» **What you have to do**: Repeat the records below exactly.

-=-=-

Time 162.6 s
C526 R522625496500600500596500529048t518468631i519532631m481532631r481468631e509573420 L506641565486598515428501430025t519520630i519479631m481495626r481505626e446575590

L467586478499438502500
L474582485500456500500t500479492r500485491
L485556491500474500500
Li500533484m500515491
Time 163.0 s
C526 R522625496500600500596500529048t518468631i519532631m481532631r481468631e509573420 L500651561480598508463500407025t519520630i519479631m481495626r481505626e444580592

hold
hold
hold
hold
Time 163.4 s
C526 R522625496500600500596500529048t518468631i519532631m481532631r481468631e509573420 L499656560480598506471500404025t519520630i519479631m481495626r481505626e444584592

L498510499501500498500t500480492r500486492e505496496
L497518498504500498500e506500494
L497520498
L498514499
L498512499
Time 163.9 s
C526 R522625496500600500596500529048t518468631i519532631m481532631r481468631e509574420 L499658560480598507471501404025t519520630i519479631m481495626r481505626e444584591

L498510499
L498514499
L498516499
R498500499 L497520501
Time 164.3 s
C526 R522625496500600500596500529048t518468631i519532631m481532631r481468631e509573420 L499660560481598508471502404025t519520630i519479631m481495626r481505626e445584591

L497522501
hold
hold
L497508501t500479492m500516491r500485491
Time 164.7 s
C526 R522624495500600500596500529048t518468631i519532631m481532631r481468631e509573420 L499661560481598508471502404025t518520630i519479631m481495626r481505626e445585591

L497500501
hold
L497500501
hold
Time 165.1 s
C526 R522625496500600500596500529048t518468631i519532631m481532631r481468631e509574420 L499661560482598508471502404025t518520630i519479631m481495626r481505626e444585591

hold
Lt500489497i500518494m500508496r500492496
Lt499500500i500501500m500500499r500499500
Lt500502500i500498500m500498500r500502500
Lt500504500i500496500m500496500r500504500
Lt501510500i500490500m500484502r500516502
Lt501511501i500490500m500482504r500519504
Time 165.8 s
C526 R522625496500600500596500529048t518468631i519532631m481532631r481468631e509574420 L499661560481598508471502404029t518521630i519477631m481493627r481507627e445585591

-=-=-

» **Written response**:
Time 162.6 s
C526 R522625496500600500596500529048t518468631i519532631m481532631r481468631e509573420 L506641565486598515428501430025t519520630i519479631m481495626r481505626e446575590

L467586478499438502500
L474582485500456500500t500479492r500485491
L485556491500474500500
Li500533484m500515491
Time 163.0 s
C526 R522625496500600500596500529048t518468631i519532631m481532631r481468631e509573420 L500651561480598508463500407025t519520630i519479631m481495626r481505626e444580592

hold
hold
hold
hold
Time 163.4 s
C526 R522625496500600500596500529048t518468631i519532631m481532631r481468631e509573420 L499656560480598506471500404025t519520630i519479631m481495626r481505626e444584592

L498510499501500498500t500480492r500486492e505496496
L497518498504500498500e506500494
L497520498
L498514499
L498512499
Time 163.9 s
C526 R522625496500600500596500529048t518468631i519532631m481532631r481468631e509574420 L499658560480598507471501404025t519520630i519479631m481495626r481505626e444584591

L498510499
L498514499
L498516499
R498500499 L497520501
Time 164.3 s
C526 R522625496500600500596500529048t518468631i519532631m481532631r481468631e509573420 L499660560481598508471502404025t519520630i519479631m481495626r481505626e445584591

L497522501
hold
hold
L497508501t500479492m500516491r500485491
Time 164.7 s
C526 R522624495500600500596500529048t518468631i519532631m481532631r481468631e509573420 L499661560481598508471502404025t518520630i519479631m481495626r481505626e445585591

L497500501
hold
L497500501
hold
Time 165.1 s
C526 R522625496500600500596500529048t518468631i519532631m481532631r481468631e509574420 L499661560482598508471502404025t518520630i519479631m481495626r481505626e444585591

hold
Lt500489497i500518494m500508496r500492496
Lt499500500i500501500m500500499r500499500
Lt500502500i500498500m500498500r500502500
Lt500504500i500496500m500496500r500504500
Lt501510500i500490500m500484502r500516502
Lt501511501i500490500m500482504r500519504
Time 165.8 s
C526 R522625496500600500596500529048t518468631i519532631m481532631r481468631e509574420 L499661560481598508471502404029t518521630i519477631m481493627r481507627e445585591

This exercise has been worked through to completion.